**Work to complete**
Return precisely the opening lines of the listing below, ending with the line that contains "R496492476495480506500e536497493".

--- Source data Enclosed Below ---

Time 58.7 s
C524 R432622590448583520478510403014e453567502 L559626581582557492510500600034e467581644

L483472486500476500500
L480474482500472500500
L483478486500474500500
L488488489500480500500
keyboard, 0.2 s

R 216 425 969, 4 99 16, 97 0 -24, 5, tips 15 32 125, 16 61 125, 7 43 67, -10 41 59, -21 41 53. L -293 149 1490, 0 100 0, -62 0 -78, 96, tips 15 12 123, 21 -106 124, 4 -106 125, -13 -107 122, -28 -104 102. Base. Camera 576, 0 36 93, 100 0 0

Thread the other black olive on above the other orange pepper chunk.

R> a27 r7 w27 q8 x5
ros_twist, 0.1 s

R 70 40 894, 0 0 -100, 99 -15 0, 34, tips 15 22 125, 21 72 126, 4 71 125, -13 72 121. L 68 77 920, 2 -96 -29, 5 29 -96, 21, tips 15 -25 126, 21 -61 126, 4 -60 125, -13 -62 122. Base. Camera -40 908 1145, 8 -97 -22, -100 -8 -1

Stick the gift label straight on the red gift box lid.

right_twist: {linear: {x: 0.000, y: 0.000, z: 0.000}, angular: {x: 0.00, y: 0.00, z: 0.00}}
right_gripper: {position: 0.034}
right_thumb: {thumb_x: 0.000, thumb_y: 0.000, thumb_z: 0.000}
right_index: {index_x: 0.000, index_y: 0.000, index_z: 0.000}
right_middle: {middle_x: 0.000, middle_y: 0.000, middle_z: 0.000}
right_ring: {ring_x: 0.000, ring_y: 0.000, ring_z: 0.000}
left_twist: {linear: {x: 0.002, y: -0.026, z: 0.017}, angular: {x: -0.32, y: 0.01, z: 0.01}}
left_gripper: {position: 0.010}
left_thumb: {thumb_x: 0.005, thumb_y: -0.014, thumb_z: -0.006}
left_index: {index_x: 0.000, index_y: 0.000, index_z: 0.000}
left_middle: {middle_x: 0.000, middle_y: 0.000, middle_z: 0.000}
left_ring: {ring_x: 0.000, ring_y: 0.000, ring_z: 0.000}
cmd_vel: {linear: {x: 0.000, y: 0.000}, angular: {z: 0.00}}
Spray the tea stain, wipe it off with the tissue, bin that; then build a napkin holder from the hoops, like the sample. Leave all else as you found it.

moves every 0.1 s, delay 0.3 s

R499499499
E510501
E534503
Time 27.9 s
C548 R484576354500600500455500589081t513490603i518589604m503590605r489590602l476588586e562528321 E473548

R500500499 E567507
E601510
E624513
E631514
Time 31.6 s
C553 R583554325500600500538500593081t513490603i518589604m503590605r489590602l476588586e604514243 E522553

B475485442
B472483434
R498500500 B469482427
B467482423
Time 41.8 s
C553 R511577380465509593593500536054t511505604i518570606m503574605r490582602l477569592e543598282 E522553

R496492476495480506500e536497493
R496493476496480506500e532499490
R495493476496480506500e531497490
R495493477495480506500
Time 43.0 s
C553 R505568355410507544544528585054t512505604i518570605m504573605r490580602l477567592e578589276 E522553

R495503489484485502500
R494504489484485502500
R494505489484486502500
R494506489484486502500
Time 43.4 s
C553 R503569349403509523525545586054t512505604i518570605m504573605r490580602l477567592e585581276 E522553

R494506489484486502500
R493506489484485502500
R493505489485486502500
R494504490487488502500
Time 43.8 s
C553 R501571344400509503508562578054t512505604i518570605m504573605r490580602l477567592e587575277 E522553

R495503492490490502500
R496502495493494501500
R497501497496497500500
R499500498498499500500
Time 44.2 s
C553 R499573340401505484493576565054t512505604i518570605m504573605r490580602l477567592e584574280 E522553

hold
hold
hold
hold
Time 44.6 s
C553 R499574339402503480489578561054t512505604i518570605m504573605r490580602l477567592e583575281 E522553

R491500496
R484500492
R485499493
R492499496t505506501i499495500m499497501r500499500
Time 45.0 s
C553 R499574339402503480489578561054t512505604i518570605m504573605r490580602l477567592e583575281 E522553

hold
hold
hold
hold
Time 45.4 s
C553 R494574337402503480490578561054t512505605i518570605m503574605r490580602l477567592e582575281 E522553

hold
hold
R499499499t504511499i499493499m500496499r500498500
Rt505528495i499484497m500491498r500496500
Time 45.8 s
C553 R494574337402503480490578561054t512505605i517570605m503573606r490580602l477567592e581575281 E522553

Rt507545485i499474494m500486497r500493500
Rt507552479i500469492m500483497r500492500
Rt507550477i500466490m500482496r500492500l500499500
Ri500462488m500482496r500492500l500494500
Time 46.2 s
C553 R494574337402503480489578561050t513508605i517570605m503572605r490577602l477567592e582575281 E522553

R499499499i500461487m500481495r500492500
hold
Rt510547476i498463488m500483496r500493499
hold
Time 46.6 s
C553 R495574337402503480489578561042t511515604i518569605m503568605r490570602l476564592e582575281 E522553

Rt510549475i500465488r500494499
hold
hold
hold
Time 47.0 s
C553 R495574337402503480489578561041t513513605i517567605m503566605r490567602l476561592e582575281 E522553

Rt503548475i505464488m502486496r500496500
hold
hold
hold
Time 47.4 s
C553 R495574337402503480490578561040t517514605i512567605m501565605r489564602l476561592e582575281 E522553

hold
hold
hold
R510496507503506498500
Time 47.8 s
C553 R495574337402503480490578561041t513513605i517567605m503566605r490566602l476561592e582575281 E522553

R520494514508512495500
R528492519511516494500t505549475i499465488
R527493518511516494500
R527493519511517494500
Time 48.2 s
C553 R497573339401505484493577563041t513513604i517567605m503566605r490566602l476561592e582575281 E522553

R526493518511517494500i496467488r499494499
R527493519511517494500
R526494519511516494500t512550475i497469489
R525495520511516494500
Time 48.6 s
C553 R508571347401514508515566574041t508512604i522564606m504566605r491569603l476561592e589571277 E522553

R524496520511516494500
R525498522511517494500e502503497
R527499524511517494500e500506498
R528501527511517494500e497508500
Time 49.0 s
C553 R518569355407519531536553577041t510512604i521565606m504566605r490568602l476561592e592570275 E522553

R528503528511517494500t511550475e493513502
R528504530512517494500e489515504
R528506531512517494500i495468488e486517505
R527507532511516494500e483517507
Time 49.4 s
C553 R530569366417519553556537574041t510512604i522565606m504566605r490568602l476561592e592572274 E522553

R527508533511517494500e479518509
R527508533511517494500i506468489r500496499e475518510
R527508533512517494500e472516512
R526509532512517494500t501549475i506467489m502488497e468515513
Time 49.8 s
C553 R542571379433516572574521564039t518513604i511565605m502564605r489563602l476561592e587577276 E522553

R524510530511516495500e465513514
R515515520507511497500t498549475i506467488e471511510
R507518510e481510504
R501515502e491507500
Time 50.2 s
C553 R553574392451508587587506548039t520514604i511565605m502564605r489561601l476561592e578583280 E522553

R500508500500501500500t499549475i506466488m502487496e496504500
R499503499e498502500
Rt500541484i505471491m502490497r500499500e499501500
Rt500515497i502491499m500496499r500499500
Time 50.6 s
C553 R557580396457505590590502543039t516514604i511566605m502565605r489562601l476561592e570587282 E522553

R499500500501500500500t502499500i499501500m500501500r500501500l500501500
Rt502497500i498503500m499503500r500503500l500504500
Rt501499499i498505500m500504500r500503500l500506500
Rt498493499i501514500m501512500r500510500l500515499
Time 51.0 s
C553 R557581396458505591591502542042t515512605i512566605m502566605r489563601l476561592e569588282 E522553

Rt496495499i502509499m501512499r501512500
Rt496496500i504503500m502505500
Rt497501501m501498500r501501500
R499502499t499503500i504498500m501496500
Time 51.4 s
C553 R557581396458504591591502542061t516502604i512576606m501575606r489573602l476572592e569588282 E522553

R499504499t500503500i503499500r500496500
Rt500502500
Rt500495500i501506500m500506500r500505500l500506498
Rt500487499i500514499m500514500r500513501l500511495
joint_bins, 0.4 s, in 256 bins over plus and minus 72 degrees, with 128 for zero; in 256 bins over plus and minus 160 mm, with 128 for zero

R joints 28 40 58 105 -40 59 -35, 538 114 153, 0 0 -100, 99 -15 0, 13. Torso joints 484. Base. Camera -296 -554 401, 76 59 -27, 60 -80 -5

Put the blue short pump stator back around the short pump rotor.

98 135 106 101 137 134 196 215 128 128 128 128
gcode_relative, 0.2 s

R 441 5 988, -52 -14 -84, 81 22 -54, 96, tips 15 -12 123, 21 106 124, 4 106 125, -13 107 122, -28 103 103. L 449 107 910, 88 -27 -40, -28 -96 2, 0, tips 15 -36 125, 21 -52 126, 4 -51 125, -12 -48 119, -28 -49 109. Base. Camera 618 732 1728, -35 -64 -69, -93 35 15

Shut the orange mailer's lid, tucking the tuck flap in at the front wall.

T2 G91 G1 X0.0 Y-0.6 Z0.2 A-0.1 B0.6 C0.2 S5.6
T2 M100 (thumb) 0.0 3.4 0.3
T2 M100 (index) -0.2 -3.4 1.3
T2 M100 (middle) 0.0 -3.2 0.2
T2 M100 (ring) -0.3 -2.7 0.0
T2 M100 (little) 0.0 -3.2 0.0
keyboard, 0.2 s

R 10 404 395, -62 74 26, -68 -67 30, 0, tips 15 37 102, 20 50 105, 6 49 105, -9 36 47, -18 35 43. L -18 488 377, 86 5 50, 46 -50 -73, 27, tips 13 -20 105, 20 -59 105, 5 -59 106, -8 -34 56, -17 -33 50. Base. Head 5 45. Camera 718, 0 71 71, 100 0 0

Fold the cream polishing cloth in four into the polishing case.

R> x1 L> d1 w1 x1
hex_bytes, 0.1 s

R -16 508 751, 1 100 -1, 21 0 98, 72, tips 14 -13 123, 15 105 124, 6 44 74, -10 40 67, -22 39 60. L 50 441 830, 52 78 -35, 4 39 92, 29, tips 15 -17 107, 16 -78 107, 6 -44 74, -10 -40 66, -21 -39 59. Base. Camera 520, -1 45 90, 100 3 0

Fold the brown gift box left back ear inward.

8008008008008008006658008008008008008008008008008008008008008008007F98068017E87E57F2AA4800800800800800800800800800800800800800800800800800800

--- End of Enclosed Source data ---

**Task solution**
Time 58.7 s
C524 R432622590448583520478510403014e453567502 L559626581582557492510500600034e467581644

L483472486500476500500
L480474482500472500500
L483478486500474500500
L488488489500480500500
keyboard, 0.2 s

R 216 425 969, 4 99 16, 97 0 -24, 5, tips 15 32 125, 16 61 125, 7 43 67, -10 41 59, -21 41 53. L -293 149 1490, 0 100 0, -62 0 -78, 96, tips 15 12 123, 21 -106 124, 4 -106 125, -13 -107 122, -28 -104 102. Base. Camera 576, 0 36 93, 100 0 0

Thread the other black olive on above the other orange pepper chunk.

R> a27 r7 w27 q8 x5
ros_twist, 0.1 s

R 70 40 894, 0 0 -100, 99 -15 0, 34, tips 15 22 125, 21 72 126, 4 71 125, -13 72 121. L 68 77 920, 2 -96 -29, 5 29 -96, 21, tips 15 -25 126, 21 -61 126, 4 -60 125, -13 -62 122. Base. Camera -40 908 1145, 8 -97 -22, -100 -8 -1

Stick the gift label straight on the red gift box lid.

right_twist: {linear: {x: 0.000, y: 0.000, z: 0.000}, angular: {x: 0.00, y: 0.00, z: 0.00}}
right_gripper: {position: 0.034}
right_thumb: {thumb_x: 0.000, thumb_y: 0.000, thumb_z: 0.000}
right_index: {index_x: 0.000, index_y: 0.000, index_z: 0.000}
right_middle: {middle_x: 0.000, middle_y: 0.000, middle_z: 0.000}
right_ring: {ring_x: 0.000, ring_y: 0.000, ring_z: 0.000}
left_twist: {linear: {x: 0.002, y: -0.026, z: 0.017}, angular: {x: -0.32, y: 0.01, z: 0.01}}
left_gripper: {position: 0.010}
left_thumb: {thumb_x: 0.005, thumb_y: -0.014, thumb_z: -0.006}
left_index: {index_x: 0.000, index_y: 0.000, index_z: 0.000}
left_middle: {middle_x: 0.000, middle_y: 0.000, middle_z: 0.000}
left_ring: {ring_x: 0.000, ring_y: 0.000, ring_z: 0.000}
cmd_vel: {linear: {x: 0.000, y: 0.000}, angular: {z: 0.00}}
Spray the tea stain, wipe it off with the tissue, bin that; then build a napkin holder from the hoops, like the sample. Leave all else as you found it.

moves every 0.1 s, delay 0.3 s

R499499499
E510501
E534503
Time 27.9 s
C548 R484576354500600500455500589081t513490603i518589604m503590605r489590602l476588586e562528321 E473548

R500500499 E567507
E601510
E624513
E631514
Time 31.6 s
C553 R583554325500600500538500593081t513490603i518589604m503590605r489590602l476588586e604514243 E522553

B475485442
B472483434
R498500500 B469482427
B467482423
Time 41.8 s
C553 R511577380465509593593500536054t511505604i518570606m503574605r490582602l477569592e543598282 E522553

R496492476495480506500e536497493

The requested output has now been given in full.